As the clock ticks toward 2050 and the world population progresses toward an estimated 50 billion, countless daily discussions occur on how humankind can be more sustainable. This is especially true for the agriculture industry.
Poultry’s progress toward sustainability
Sustainability, in its simplest form, is meeting the needs of the present without compromising the ability of future generations to meet their needs.
The poultry industry’s sustainability journey has a long history. A 2017 Agricultural Systems Journal article detailed the results of a 45-year, retrospective analysis of the poultry industry. Using life cycle assessment (LCA) methodology, it demonstrated the production of poultry required 39 to 78% fewer resources and carried 26 to 50% less environmental impact potential in 2010 than in 1965.
The U.S. Roundtable for Sustainable Poultry & Eggs
The LCA wasn’t performed to declare the poultry industry ended its pursuit of greater sustainability. It is a benchmark of the industry’s position and will be used to prioritize future efforts. The LCA was the historical foundation of an initiative that began late in 2014 to create the U.S. Roundtable for Sustainable Poultry & Eggs (US-RSPE). Now in its third full year of existence, the US-RSPE just announced the development of a framework to report on the sustainability of the chicken, egg and turkey supply chain in the U.S.

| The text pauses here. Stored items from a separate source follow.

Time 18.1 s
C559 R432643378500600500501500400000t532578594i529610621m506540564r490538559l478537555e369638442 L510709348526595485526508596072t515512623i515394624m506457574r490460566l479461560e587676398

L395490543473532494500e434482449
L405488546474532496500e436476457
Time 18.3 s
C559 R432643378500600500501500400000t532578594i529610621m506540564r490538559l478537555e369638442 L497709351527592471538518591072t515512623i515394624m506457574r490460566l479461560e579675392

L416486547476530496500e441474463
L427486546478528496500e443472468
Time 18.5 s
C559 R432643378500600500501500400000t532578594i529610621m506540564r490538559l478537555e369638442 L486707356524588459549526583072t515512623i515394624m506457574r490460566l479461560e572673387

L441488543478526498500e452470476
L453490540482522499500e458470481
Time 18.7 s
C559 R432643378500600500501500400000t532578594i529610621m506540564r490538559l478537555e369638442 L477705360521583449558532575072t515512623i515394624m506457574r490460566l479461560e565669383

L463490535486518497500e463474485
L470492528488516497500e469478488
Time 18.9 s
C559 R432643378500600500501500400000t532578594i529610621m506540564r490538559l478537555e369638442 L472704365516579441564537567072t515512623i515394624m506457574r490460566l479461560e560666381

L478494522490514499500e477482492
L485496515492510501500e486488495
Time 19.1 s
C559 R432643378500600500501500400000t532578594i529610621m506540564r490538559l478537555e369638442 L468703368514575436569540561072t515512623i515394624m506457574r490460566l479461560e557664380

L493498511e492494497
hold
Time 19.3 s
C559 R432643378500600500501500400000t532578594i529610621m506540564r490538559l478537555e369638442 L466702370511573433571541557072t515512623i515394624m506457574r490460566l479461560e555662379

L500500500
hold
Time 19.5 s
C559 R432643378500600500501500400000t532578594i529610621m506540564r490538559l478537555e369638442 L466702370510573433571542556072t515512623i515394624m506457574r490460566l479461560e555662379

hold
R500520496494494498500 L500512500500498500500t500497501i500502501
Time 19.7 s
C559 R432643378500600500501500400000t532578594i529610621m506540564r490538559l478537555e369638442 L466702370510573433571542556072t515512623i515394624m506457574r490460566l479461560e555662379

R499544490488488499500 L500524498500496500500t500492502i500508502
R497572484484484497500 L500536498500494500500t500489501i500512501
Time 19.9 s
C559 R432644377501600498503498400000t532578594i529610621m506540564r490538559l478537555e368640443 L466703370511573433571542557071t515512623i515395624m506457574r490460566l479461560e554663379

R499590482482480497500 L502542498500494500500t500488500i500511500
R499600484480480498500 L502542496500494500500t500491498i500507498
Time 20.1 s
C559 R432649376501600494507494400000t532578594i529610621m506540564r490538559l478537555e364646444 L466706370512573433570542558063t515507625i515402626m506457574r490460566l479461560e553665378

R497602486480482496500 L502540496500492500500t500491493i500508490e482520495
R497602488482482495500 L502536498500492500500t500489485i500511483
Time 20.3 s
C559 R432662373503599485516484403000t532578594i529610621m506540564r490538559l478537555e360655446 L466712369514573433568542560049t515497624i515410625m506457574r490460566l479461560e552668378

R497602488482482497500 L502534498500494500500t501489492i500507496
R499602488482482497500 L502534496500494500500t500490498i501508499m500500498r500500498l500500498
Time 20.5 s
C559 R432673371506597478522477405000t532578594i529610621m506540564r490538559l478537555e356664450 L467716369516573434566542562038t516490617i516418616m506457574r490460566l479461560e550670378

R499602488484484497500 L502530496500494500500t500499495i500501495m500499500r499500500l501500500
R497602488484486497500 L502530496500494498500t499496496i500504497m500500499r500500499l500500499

The UN’s sustainability objectives
At about the same time, the United Nations (U.N.) was working on a plan to advance sustainable development around the world. The U.N. plan to elevate the economic, social and environmental positions of all humans is based on 17 so-called sustainable development goals (SDGs) deemed critical in achieving world-wide sustainable development by 2030. To make progress on the 2030 commitment, the U.N. announced in 2019 that it would host a food systems summit expected to deliver progress on all 17 SDGs. A preliminary summit was scheduled to take place in Rome in July 2021.
In order to engage a diverse group of participants, the U.N. is encouraging dialogs to identify ideas, solutions and partnerships. These dialogs will occur on a global level, at national levels and independent levels. Ideally, the outcome of these dialogs will inform the decision-makers that convene in 2021 to presumably develop a roadmap to meet the 2030 commitments.
A vegetarian agenda?
One troubling component of the messaging leading up to the 2021 summit is what may be an endorsement of a so-called planetary health diet such as the diet endorsed by the EAT-Lancet Commission on Food, Planet, Health. That diet recommends including only small amounts of meat or fish occasionally.
This recommendation was made despite the report’s acknowledgement that the consumption of white meat — like poultry and fish — was not associated with increased mortality. Furthermore, the report outlines the benefit of adding meat to the diet of low-income populations, because the addition of meat or other major protein sources is likely to mitigate micronutrient deficiencies and have metabolic benefits by reducing high glycemic load. Never mind that 80% of the authors that developed the report supported vegetarian diets.
The aspirational goals of the 2030 commitments are noble. We can all agree ensuring equal opportunity to all mankind is righteous. However, undervaluing the role the poultry and egg industries can play in meeting those goals while advancing so many SDG’s — poverty, zero hunger, good health and well-being to name a few — is puzzling.